In my view, the authors have two options to improve this issue: 1.) either you focus your analysis only on fresh water, i.e. only on river discharge and river water level predictions and remove from the analysis all sea level predictions or 2.) the authors clearly separate the results and their analysis for sea level predictions from river discharge/water levels predictions expanding the manuscript with the relevant sections and presenting separate conclusions/discussions for sea level and river flow/level predictions.
Other comments:
- Introduction: Whereas the introduction mentions various examples for streamflow predictions no example is mentioned for sea level/coastal predictions that would support the integration of sea water levels into this analysis
- Materials and Methods: Please add a section that describes the number of observation stations, its locations, its observation record, the variables used (river discharge, river water level, sea level) that have been used in the manuscript for training the ML models and that have been used for the analysis. Figs 3 and 4, and Figs. A2 and A3 show different station locations and it is totally unclear which observations have been used in this manuscript.
- Figures 3 and A2 are not readable! Please increase the legends!
- Figure 4 shows a station along the coast but is showing the ACC for discharge hindcasts. How is that possible? Or is there actually a small river, which is not shown in the Figure, flowing into the sea for that station?
- Section 3.2: It is stated that “BSS confirms the earlier findings and shows the same trend of increased performance in the first lead weeks….”. I disagree with this finding as Fig. 6 shows clearly that the BSS for Feb/May and Sept is low in contrast to the findings for the general performance.
- Section 2.2.: Please add a very brief explanation to the lagged times series approach as most of the readers will not be familiar with this approach.
- Lines 205-212: It is stated that only minor differences are observed for the different ML models. Please analyse better the reason for this.

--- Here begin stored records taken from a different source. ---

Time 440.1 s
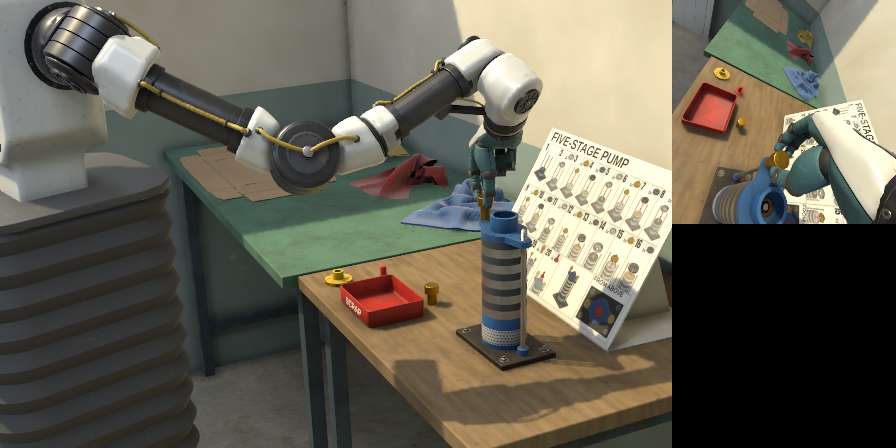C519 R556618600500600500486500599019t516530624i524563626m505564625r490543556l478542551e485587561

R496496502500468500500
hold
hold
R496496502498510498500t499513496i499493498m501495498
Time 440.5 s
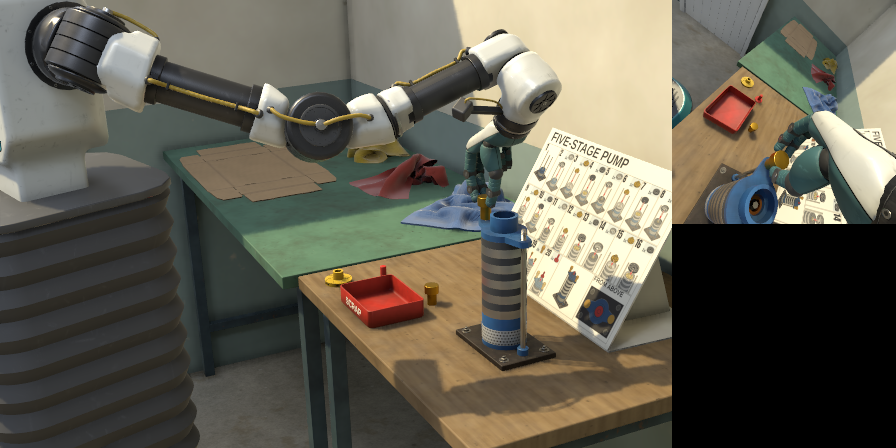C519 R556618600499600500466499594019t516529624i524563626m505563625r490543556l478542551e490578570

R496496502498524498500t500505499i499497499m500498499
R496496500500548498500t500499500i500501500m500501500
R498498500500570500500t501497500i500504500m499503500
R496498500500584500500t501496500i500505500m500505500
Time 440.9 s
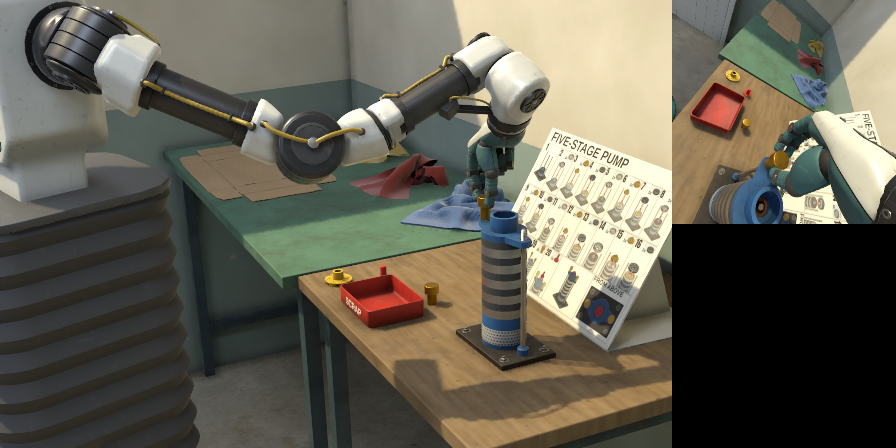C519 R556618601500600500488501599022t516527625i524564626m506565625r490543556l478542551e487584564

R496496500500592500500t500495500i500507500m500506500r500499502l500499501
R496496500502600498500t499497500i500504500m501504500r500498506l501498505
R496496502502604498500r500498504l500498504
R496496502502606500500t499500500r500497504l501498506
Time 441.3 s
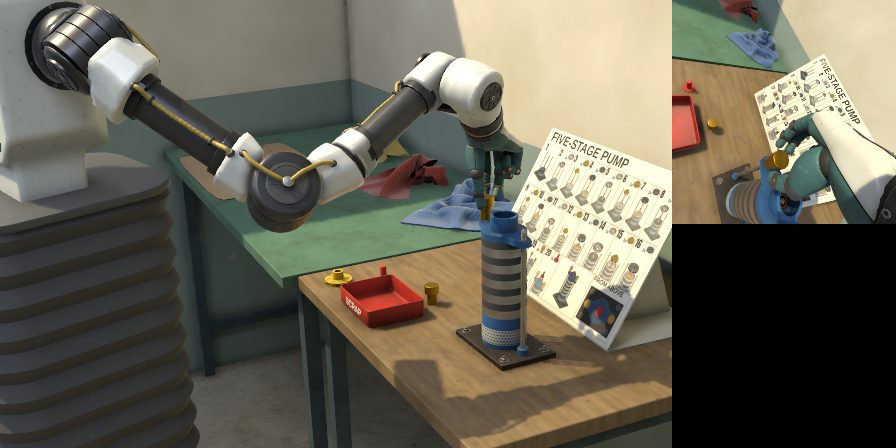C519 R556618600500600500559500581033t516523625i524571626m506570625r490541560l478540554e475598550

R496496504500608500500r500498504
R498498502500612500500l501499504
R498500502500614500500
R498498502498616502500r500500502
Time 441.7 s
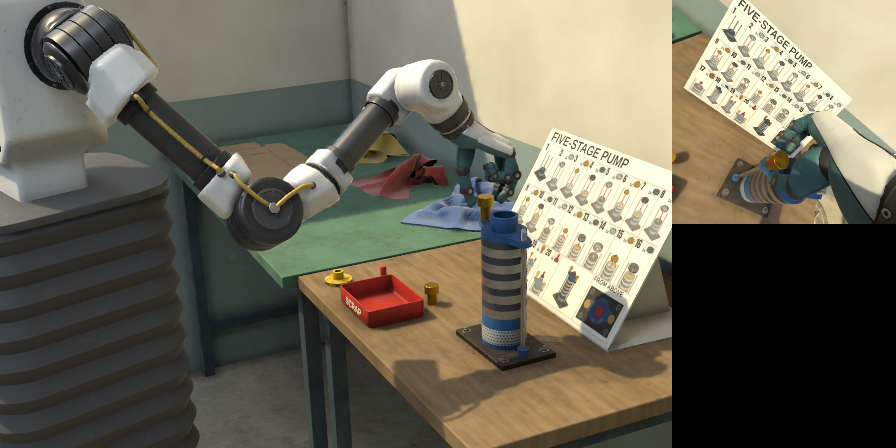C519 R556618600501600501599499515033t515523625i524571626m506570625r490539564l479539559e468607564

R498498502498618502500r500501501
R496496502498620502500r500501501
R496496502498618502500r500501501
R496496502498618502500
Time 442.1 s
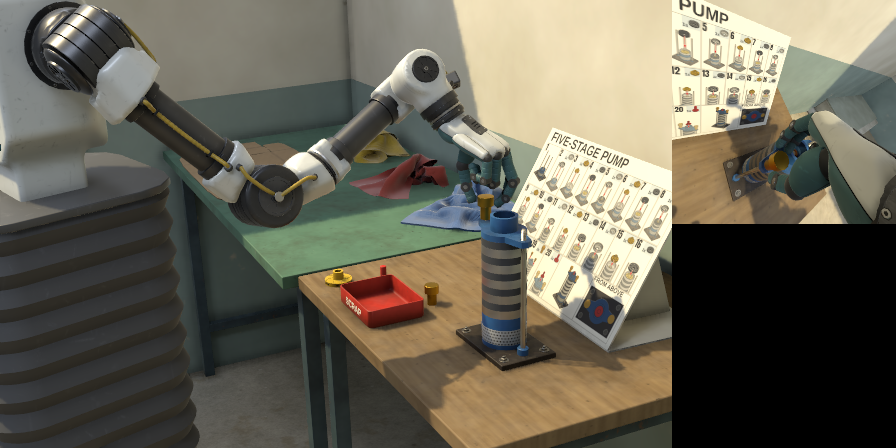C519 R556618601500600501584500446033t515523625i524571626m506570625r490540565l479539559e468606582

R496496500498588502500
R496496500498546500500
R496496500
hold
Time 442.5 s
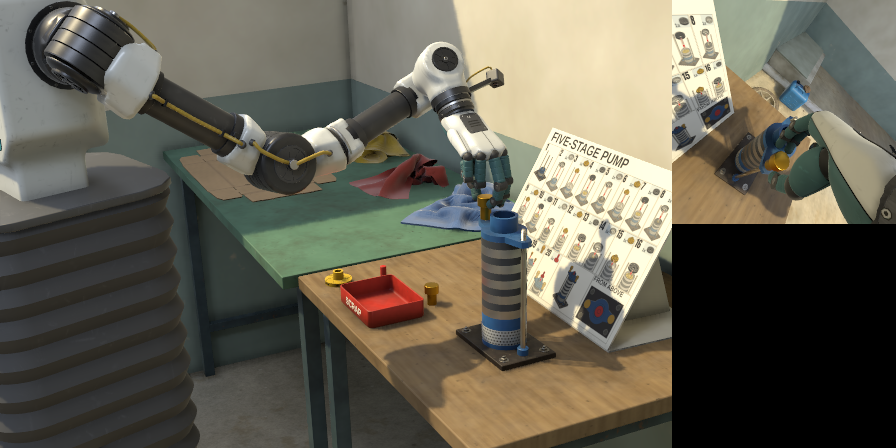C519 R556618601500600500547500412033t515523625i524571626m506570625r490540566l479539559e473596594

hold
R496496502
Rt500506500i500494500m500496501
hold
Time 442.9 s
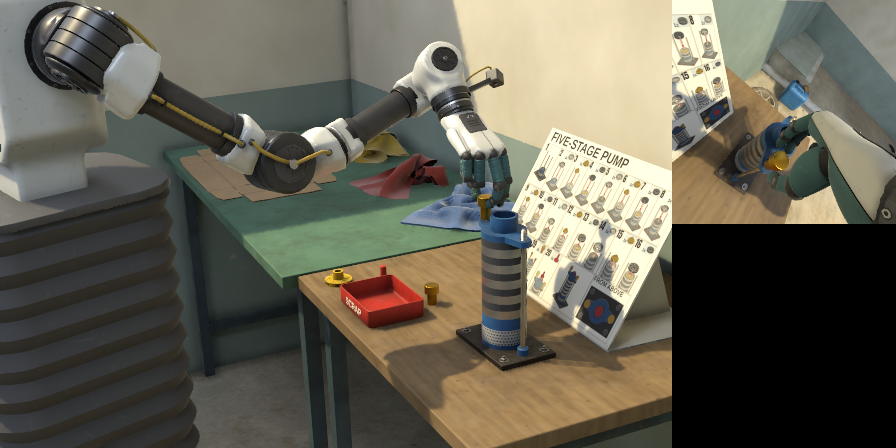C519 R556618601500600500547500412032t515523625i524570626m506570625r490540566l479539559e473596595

One would assume that advanced DL methods such as LSTM would perform better than multiple linear regression
- Figure A1: Does this figure show combined results of sea level and river levels? If yes, please separate these two variables.
-
AC1: 'Reply on RC1', Sandra Margrit Hauswirth, 19 Jun 2022
Anonymous Referee #1
Referee comment on "The suitability of a hybrid framework including data driven approaches for hydrological forecasting" by Sandra M. Hauswirth et al., Hydrol. Earth Syst. Sci. Discuss., https://doi.org/10.5194/hess-2022-89-RC1, 2022
General comment:
The authors present a hybrid forecasting framework combining data driven approaches (using local, in-situ observations) and seasonal reforecasting information from large scale models to predict hydrological variables. The authors show that skillful predictions can be obtained with this hybrid framework. Although the idea of this framework is innovative and deserves publication a major revision is required (see comments below).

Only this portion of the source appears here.